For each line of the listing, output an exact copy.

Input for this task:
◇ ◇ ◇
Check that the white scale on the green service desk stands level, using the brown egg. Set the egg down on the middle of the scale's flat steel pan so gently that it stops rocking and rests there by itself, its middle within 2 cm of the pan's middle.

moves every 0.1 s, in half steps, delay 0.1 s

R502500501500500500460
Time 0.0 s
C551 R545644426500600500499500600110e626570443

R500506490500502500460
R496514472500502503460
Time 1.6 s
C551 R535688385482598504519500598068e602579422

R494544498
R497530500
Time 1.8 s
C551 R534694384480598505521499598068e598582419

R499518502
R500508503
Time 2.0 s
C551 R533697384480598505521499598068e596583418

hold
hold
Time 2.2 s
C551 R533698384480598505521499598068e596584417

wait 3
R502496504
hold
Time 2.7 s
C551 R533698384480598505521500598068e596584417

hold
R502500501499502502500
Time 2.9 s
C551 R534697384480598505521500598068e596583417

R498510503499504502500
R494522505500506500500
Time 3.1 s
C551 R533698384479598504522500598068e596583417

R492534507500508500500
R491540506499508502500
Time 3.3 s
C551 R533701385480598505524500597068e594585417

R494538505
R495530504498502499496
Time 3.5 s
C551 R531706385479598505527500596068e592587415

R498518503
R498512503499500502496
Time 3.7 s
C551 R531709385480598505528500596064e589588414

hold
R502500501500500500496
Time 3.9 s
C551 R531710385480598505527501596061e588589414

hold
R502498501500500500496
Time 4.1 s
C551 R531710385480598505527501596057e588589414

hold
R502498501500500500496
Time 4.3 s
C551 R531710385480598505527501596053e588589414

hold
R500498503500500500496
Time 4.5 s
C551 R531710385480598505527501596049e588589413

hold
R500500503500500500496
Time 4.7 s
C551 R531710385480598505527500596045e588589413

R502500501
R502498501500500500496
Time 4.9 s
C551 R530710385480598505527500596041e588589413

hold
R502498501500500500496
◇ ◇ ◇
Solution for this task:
Check that the white scale on the green service desk stands level, using the brown egg. Set the egg down on the middle of the scale's flat steel pan so gently that it stops rocking and rests there by itself, its middle within 2 cm of the pan's middle.

moves every 0.1 s, in half steps, delay 0.1 s

R502500501500500500460
Time 0.0 s
C551 R545644426500600500499500600110e626570443

R500506490500502500460
R496514472500502503460
Time 1.6 s
C551 R535688385482598504519500598068e602579422

R494544498
R497530500
Time 1.8 s
C551 R534694384480598505521499598068e598582419

R499518502
R500508503
Time 2.0 s
C551 R533697384480598505521499598068e596583418

hold
hold
Time 2.2 s
C551 R533698384480598505521499598068e596584417

wait 3
R502496504
hold
Time 2.7 s
C551 R533698384480598505521500598068e596584417

hold
R502500501499502502500
Time 2.9 s
C551 R534697384480598505521500598068e596583417

R498510503499504502500
R494522505500506500500
Time 3.1 s
C551 R533698384479598504522500598068e596583417

R492534507500508500500
R491540506499508502500
Time 3.3 s
C551 R533701385480598505524500597068e594585417

R494538505
R495530504498502499496
Time 3.5 s
C551 R531706385479598505527500596068e592587415

R498518503
R498512503499500502496
Time 3.7 s
C551 R531709385480598505528500596064e589588414

hold
R502500501500500500496
Time 3.9 s
C551 R531710385480598505527501596061e588589414

hold
R502498501500500500496
Time 4.1 s
C551 R531710385480598505527501596057e588589414

hold
R502498501500500500496
Time 4.3 s
C551 R531710385480598505527501596053e588589414

hold
R500498503500500500496
Time 4.5 s
C551 R531710385480598505527501596049e588589413

hold
R500500503500500500496
Time 4.7 s
C551 R531710385480598505527500596045e588589413

R502500501
R502498501500500500496
Time 4.9 s
C551 R530710385480598505527500596041e588589413

hold
R502498501500500500496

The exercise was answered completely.